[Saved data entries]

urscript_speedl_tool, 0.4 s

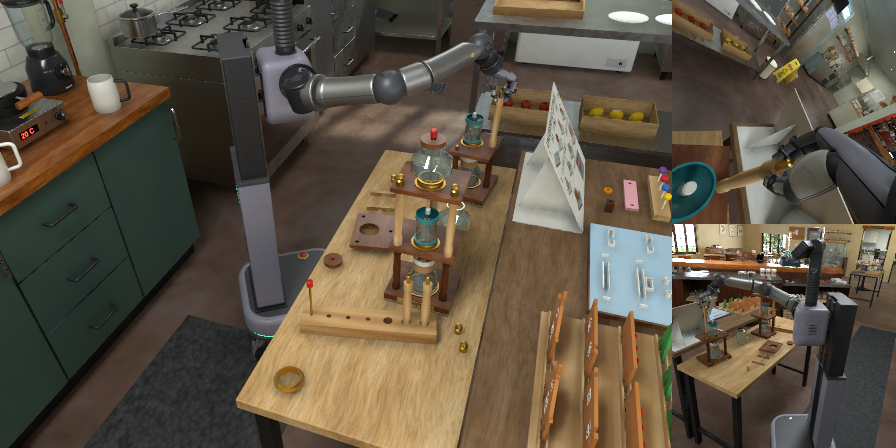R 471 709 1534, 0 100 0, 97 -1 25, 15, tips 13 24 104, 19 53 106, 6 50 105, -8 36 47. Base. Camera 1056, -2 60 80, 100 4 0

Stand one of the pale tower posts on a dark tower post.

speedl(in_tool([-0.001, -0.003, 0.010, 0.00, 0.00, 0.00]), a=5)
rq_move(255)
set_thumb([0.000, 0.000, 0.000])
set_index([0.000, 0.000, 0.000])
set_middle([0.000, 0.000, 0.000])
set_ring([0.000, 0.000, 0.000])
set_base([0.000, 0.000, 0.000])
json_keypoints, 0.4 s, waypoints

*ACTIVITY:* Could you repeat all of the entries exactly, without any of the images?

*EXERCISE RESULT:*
urscript_speedl_tool, 0.4 s

R 471 709 1534, 0 100 0, 97 -1 25, 15, tips 13 24 104, 19 53 106, 6 50 105, -8 36 47. Base. Camera 1056, -2 60 80, 100 4 0

Stand one of the pale tower posts on a dark tower post.

speedl(in_tool([-0.001, -0.003, 0.010, 0.00, 0.00, 0.00]), a=5)
rq_move(255)
set_thumb([0.000, 0.000, 0.000])
set_index([0.000, 0.000, 0.000])
set_middle([0.000, 0.000, 0.000])
set_ring([0.000, 0.000, 0.000])
set_base([0.000, 0.000, 0.000])
json_keypoints, 0.4 s, waypoints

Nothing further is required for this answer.